Sardo della Gallura, da 40 anni cittadino di Firenze, Pierangelo Orecchioni, architetto, designer, artista, laurea in architettura a Firenze, co fondatore nel 1998 dello “Studio63 a+d,”un marchio di progettazione internazionale con sedi a Firenze, New York, Hong Kong e Shanghai, specializzato in progetti di concept retail, tra i quali tutti i negozi di Miss Sixty, attualmente interior designer, product designer, art director per aziende di arredamento e moda e dal 2017 professore di interior design allo IED di Firenze. 

In gioventù, negli anni 80, ha frequentato la cerchia di Remo Buti, docente alla Facoltà di architettura di Firenze, costituita dai “bolidisti”, come Stefano Giovannoni, Guido Venturini e Massimo Iosa Ghini; è stato in gioventù anche cantante e chitarrista di un gruppo.

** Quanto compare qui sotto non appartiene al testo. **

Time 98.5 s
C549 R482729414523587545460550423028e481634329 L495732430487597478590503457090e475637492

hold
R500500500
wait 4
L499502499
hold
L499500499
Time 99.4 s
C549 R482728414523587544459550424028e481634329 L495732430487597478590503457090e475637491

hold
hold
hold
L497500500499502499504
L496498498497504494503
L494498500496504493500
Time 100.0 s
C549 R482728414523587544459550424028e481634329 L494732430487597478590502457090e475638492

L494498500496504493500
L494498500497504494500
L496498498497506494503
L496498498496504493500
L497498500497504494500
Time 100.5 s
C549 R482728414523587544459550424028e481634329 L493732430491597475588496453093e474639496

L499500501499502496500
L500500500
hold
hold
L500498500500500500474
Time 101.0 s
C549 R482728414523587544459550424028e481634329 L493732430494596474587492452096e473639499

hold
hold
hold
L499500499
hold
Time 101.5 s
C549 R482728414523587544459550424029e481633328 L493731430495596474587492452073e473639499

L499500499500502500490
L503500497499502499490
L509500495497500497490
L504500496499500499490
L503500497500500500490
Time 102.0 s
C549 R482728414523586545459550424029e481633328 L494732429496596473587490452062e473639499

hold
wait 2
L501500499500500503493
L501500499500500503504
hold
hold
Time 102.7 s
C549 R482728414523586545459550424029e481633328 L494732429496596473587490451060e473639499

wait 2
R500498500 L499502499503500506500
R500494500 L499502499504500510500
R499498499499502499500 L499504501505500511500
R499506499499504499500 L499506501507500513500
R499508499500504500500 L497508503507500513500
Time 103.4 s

Dal 2015 si dedica alla libera professione e a una personale ricerca nel design narrativo, partecipando a mostre personali e collettive, tra le quali nel 2018 “Recreation” alla galleria Cartavetra di Firenze. 

Lo abbiamo intervistato e ci ha parlato di identità fluide e del “suo dopo”

C.M : Raccontami il tuo dopo. 

P.O. : “Il mio dopo” è venuto fuori all’improvviso verso i cinquanta anni. Mi sono lentamente riconciliato con me stesso e con la mia creatività

C.M : Cosa ha comportato nella tua professione di architetto e designer questa riconciliazione?

P.O. : Mi sono messo a dipingere, a lavorare su me stesso, a creare oggetti.

C.M. : Come definisci il tuo periodo attuale?

P.O. : Lo chiamo “Recreation”, un neologismo che unisce creazione a ricreazione, perché cerco di ritrovare la creatività spontanea e libera dei bambini, che si manifesta nel gioco e che non ha committenti. Sono sardo e mi ispiro alla purezza dell’arte di Maria Lai. 

C.M : Ti dedichi anche all’arte?

P.O. : Cerco di recuperare le radici della mia creatività e penso a come tramandare la memoria. Dedicarsi all’arte e al design consente di dedicarsi alla progettazione di oggetti.

C.M : Quale è oggi l’ambito dei tuoi interventi creativi?

P.O. : Non ho confini, la mia ricerca è focalizzata sul dare un senso ai miei segni. Mi sono dedicato alla ceramica e al suo insegnamento. Ho da sei anni un rapporto con Marioni di Calenzano, che nasce come azienda ceramica. Ho creato la sua nuova identità e sto disegnando arredi e complementi. Sono collezioni eleganti, di lusso, nutrite di citazioni anni 80, ibridate con elementi art déco. Ho ideato a Napoli in via Chiaia il concept del primo negozio di Tramontano, produttore di borse.Realizzo disegni cuciti e ricamati su magliette e borse. Creo degli ‘ex voto per grazia da ricevere’; scrivo un diario con parole cancellate, che rappresenta la contaminazione tra segni e parole e realizzo ‘ex voto dell’attesa’, pensando al particolare momento che stiamo vivendo.